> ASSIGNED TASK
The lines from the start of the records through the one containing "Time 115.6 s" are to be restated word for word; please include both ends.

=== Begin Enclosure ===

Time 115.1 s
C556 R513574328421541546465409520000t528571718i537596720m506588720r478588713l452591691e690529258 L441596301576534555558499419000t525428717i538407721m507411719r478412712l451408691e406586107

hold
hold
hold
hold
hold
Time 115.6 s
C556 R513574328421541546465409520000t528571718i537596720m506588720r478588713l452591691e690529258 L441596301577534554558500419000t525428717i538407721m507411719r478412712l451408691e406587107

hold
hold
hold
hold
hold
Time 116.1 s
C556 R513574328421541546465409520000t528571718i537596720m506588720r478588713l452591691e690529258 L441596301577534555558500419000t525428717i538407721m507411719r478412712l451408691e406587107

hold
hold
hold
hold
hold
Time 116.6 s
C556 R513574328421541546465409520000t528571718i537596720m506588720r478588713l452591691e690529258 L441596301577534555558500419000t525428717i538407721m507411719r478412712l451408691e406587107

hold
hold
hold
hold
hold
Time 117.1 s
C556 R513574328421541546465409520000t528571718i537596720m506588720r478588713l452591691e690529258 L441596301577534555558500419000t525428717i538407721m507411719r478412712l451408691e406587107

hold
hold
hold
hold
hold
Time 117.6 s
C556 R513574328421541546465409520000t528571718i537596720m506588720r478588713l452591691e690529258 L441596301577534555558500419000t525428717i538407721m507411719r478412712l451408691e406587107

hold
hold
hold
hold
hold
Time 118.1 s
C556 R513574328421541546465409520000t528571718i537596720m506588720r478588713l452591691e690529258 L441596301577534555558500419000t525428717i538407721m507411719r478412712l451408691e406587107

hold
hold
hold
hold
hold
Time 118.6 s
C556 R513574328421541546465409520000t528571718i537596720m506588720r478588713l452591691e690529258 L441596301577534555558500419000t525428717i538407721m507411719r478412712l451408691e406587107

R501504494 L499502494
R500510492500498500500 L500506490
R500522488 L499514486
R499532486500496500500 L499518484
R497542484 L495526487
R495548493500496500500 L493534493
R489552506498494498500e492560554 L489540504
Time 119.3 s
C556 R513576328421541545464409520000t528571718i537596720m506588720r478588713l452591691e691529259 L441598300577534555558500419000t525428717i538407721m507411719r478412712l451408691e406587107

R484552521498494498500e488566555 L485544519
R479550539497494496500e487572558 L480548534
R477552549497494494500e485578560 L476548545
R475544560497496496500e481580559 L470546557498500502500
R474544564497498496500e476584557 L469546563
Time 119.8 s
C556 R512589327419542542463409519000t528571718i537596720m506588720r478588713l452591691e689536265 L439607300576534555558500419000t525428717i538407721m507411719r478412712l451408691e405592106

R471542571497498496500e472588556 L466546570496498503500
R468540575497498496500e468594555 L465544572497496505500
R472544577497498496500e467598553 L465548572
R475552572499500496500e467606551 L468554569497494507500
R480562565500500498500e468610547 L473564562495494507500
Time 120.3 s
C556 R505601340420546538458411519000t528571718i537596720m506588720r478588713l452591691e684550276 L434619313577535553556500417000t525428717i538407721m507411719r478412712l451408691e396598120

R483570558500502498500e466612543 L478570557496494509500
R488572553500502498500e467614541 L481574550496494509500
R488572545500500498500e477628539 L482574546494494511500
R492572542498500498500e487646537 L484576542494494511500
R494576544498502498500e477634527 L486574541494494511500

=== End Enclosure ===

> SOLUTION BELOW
Time 115.1 s
C556 R513574328421541546465409520000t528571718i537596720m506588720r478588713l452591691e690529258 L441596301576534555558499419000t525428717i538407721m507411719r478412712l451408691e406586107

hold
hold
hold
hold
hold
Time 115.6 s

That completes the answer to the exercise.